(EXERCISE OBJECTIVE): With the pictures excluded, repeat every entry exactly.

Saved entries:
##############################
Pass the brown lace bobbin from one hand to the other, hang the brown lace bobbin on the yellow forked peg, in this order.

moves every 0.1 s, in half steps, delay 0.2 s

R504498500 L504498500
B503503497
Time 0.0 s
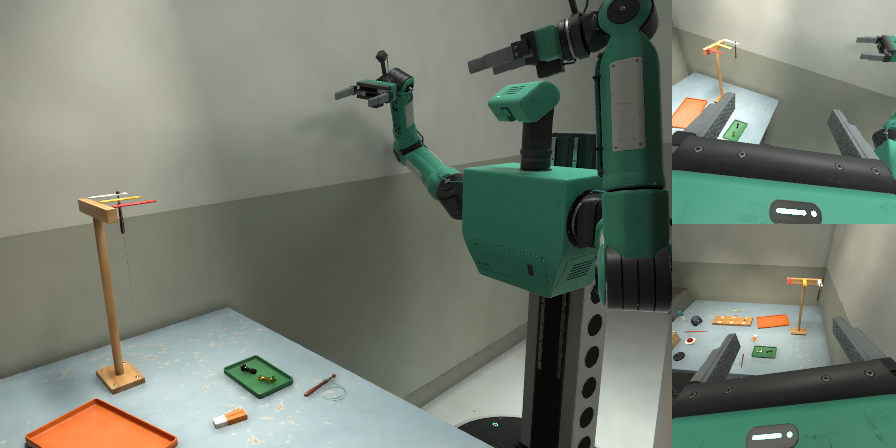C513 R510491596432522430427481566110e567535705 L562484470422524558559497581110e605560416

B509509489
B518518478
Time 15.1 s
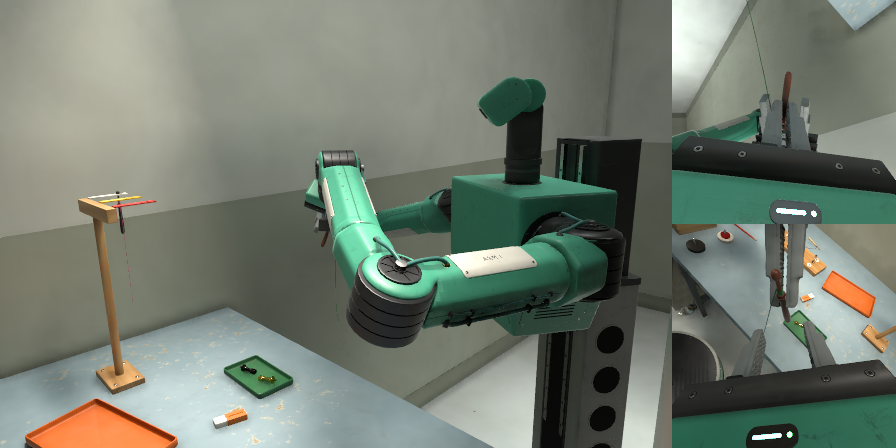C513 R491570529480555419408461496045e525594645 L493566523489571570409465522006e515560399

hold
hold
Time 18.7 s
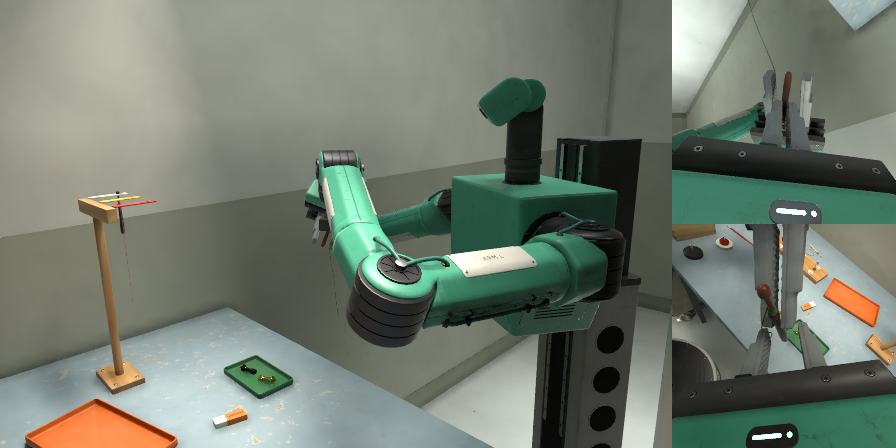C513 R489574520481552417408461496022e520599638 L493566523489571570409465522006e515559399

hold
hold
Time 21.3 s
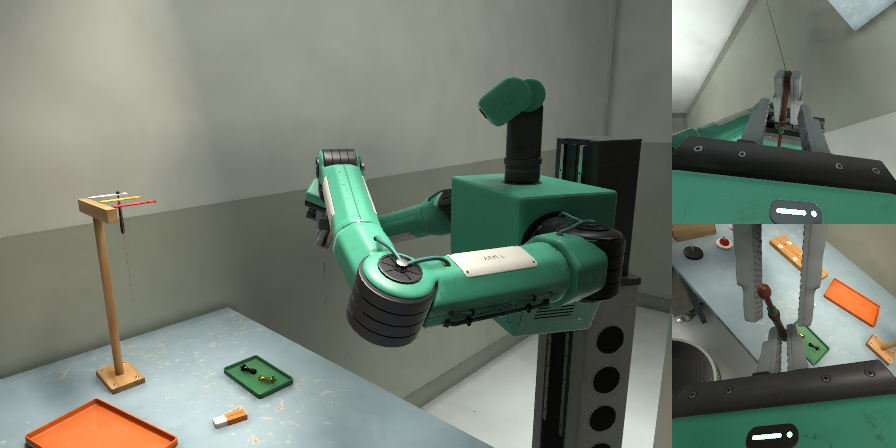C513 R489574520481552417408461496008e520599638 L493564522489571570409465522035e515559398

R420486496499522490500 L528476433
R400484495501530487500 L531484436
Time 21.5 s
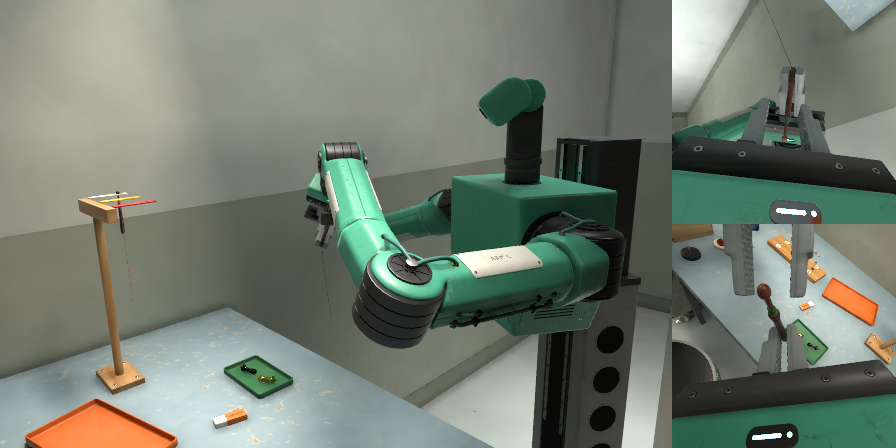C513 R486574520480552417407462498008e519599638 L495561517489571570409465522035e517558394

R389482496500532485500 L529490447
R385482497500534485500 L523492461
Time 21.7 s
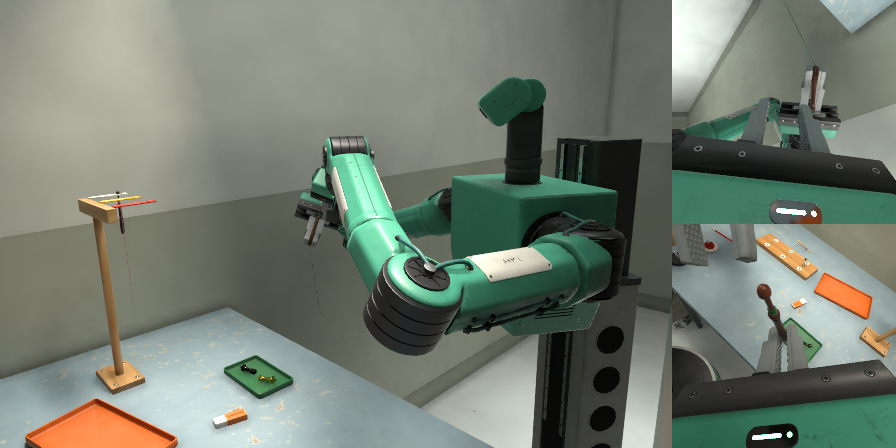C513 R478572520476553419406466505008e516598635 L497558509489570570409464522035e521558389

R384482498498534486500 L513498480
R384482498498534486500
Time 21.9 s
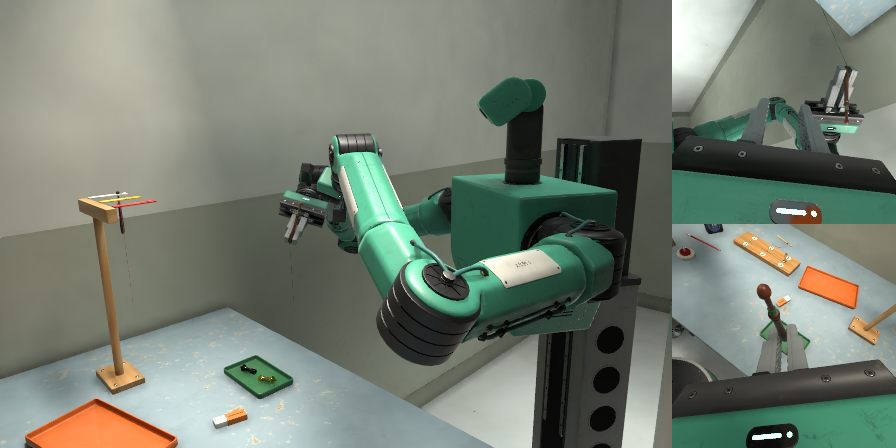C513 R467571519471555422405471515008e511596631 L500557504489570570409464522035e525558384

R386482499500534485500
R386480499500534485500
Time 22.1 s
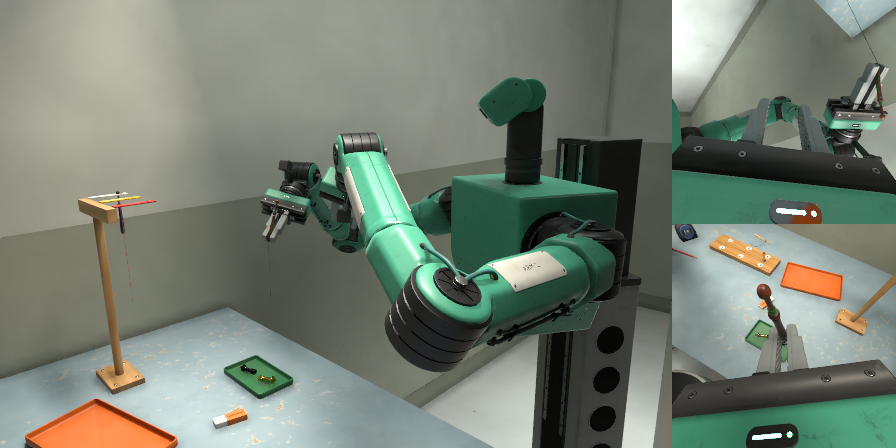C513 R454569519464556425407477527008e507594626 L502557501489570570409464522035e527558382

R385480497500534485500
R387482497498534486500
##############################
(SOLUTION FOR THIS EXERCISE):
Pass the brown lace bobbin from one hand to the other, hang the brown lace bobbin on the yellow forked peg, in this order.

moves every 0.1 s, in half steps, delay 0.2 s

R504498500 L504498500
B503503497
Time 0.0 s
C513 R510491596432522430427481566110e567535705 L562484470422524558559497581110e605560416

B509509489
B518518478
Time 15.1 s
C513 R491570529480555419408461496045e525594645 L493566523489571570409465522006e515560399

hold
hold
Time 18.7 s
C513 R489574520481552417408461496022e520599638 L493566523489571570409465522006e515559399

hold
hold
Time 21.3 s
C513 R489574520481552417408461496008e520599638 L493564522489571570409465522035e515559398

R420486496499522490500 L528476433
R400484495501530487500 L531484436
Time 21.5 s
C513 R486574520480552417407462498008e519599638 L495561517489571570409465522035e517558394

R389482496500532485500 L529490447
R385482497500534485500 L523492461
Time 21.7 s
C513 R478572520476553419406466505008e516598635 L497558509489570570409464522035e521558389

R384482498498534486500 L513498480
R384482498498534486500
Time 21.9 s
C513 R467571519471555422405471515008e511596631 L500557504489570570409464522035e525558384

R386482499500534485500
R386480499500534485500
Time 22.1 s
C513 R454569519464556425407477527008e507594626 L502557501489570570409464522035e527558382

R385480497500534485500
R387482497498534486500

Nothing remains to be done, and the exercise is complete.